Spar and Lustine Realty state at the outset of their argument (Brief at 6) that this case "presents this Court its first opportunity to critically review, analyze and apply the case of Kline v. 1500 Massachusetts Avenue Apartment Corp., 141 U. S.App.D.C. 370, 439 F.2d 477 (1970)" and subsequently argue (Brief at 7) qt] he mere relationship of landlord and tenant does not impose upon the landlord a duty to act so as to protect his tenants . . . from the criminal acts of third parties." But we do not understand the instant case to rest upon such a broadly-stated proposition as appellants Spar and Lustine Realty assert.2 In the first place, appellants themselves recognize that (Brief at 6) the facts here are "in sharp contrast" to those in Kline. Secondly, the trial court in the instant case, consistent with Ramsay v. Morrissette, D.C.App., 252 A.2d 509 (1969), correctly stated to the jury that the landlord has the duty to use reasonable care in maintaining for common use of all tenants the hallways and other portions of his apartment building over which he retains control. In this case, given the evidence of criminal incidents occurring in or emanating from the apartment's hallways, the continuing inadequacy of the front doorway of the apartment to keep out unauthorized persons from the building, the action taken by other apartment buildings in the same block to improve the security of their front doorways, and the notice of tenants' concern over the security problem created by the inadequacies of the front door which was afforded the landlord, we cannot say the trial court erred in its instructions or in permitting the case to go to the jury.
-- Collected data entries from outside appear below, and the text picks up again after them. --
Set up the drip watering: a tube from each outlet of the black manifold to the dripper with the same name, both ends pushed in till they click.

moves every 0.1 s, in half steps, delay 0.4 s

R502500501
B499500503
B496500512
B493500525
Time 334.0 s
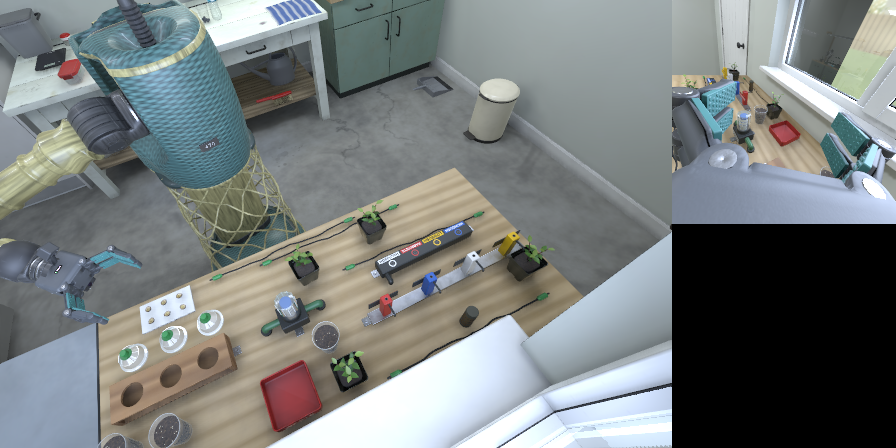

Appellants complain that since there was evidence of only one assaultive crime occurring in their building's hallway prior to the robbery and shooting of Obwoya they were not on notice of similar crimes occurring within the common hallway so as to create a likelihood that future crimes would occur. However, there was evidence of (a) individual apartment units of the building being burglarized by forcible entry from the common hallway, and (b) the presence of unauthorized persons in the building. This evidence, taken as a whole, is sufficiently related to the robbery of the plaintiff to have put appellants on notice of the likelihood of unauthorized entry into the building by persons with criminal intent. As the federal circuit court here said in Kendall v. Gore, 98 U.S.App. D.C. 378, 387, 236 F.2d 673, 682 (1956) (footnote omitted): "A defendant need not have foreseen the precise injury, nor `should [he] have had notice of the particular method' in which a harm would occur, if the possibility of harm was clear to the ordinary prudent eye."

Appellants also contend that whatever complaints the tenants had expressed to them in 1969 concerning the inadequacy of the security provided by the building's front door were finally resolved by a Stipulation entered into between the parties concerning the rent dispute. Since the Stipulation did not refer to front door security, appellants argue, the tenants thereby were inferentially satisfied with the present situation. Accordingly, appellants contend they were not on notice of any security deficiencies extant when the robbery and shooting occurred subsequently in this case. Given the evidence of the continuing disrepair and/or vulnerability of the front-door lock to being "slipped" and the general proposition that a negotiated settlement of a dispute connotes a compromise on the part of both sides, we are unwilling to conclude as a matter of law that the omission altogether from the Stipulation of the subject of front-door security is to be taken as the end of the security problem and the lulling of appellants into a belief that no such problem existed. In our view, it was for the trier of fact to determine whether appellants under all the circumstances were on notice of the likehood of a criminal assault on a tenant in the common hallway by unauthorized persons in the building's common passageways.